Asked how a global guarantee of "access" to abortion might be enforced, Smith told THE NEW AMERICAN: "If abortion becomes a so-called human right, any country that does not follow suit could be held in international fora to be in violation of that [right], and some actions might be taken against the government." According to Smith, "This has been one of the concerns of Ireland, with regards to its pro-life law, which courageously was put in by the people themselves by way of referendum."
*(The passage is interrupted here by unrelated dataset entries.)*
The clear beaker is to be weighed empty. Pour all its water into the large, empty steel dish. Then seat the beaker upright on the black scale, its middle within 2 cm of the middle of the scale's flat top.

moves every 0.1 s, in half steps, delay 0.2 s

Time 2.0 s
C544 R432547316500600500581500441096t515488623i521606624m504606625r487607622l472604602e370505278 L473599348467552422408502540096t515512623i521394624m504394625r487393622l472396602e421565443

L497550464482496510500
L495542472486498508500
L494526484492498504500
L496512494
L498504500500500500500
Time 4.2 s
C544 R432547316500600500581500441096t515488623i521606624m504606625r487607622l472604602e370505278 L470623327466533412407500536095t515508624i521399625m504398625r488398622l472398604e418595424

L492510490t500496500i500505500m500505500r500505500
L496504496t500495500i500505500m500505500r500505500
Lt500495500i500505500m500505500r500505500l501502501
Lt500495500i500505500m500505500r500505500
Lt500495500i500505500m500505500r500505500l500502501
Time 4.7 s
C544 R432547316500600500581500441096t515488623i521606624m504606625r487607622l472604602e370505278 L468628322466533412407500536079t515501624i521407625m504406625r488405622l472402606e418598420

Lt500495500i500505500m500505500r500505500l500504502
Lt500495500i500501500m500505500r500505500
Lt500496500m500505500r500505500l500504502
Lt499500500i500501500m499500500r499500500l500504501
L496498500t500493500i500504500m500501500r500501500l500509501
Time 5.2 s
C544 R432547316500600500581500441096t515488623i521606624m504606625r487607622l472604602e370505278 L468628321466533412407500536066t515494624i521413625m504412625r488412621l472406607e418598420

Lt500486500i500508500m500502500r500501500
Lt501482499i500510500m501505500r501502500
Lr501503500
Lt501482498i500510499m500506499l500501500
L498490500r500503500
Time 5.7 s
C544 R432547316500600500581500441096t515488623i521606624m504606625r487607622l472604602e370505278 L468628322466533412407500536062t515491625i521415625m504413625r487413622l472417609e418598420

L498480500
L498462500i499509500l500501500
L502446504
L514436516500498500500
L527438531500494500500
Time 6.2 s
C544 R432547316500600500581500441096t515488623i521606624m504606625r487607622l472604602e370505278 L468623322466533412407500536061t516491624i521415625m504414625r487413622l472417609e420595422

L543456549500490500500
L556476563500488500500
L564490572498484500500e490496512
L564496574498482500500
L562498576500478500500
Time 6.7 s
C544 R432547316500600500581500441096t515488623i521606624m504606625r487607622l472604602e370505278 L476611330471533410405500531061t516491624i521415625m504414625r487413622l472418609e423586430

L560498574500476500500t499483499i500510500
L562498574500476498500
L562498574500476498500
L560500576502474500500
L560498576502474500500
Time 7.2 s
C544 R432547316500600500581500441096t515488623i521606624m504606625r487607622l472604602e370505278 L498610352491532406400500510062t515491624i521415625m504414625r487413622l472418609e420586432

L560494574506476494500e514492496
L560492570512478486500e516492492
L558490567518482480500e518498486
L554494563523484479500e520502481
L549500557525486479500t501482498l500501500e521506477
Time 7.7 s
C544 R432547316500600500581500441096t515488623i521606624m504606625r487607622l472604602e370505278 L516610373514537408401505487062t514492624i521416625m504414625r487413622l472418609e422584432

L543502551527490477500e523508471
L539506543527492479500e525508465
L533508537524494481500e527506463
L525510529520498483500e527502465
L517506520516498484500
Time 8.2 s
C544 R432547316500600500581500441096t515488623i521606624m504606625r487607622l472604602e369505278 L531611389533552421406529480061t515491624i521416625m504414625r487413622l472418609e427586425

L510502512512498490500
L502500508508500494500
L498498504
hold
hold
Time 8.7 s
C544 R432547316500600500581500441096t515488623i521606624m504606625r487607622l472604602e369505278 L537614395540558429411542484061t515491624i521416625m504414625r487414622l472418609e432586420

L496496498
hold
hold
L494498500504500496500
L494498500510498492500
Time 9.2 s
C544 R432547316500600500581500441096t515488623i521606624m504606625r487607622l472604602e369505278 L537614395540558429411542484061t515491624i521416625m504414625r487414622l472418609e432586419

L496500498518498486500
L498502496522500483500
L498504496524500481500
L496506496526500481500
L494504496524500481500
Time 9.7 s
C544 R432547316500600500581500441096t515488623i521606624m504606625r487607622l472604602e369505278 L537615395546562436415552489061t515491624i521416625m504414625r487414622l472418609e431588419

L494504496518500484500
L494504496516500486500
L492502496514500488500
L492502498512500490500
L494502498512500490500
At Cairo, the Clinton Administration and its globalist allies incessantly proclaimed their desire to make abortion and coercive population control measures "unnecessary." But it is also true that Lenin wanted to make the gulag "unnecessary"; he simply wanted to create a "New Soviet Man," and coercive measures would have been avoided had Lenin's subjects submitted to "education." Likewise, Hitler tried several "solutions" to the "problem" of racial impurities before the "Final Solution" became "necessary."
Because it sets forth the "necessity" of radical controls over human fertility, the Cairo program is a covenant with death. But, as Isaiah said of the corrupt political leadership whose earlier covenant with death he assailed, "... your covenant with death shall be disannulled, and your agreement with hell shall not stand; when the overflowing scourge shall pass through, then ye shall be trodden down by it."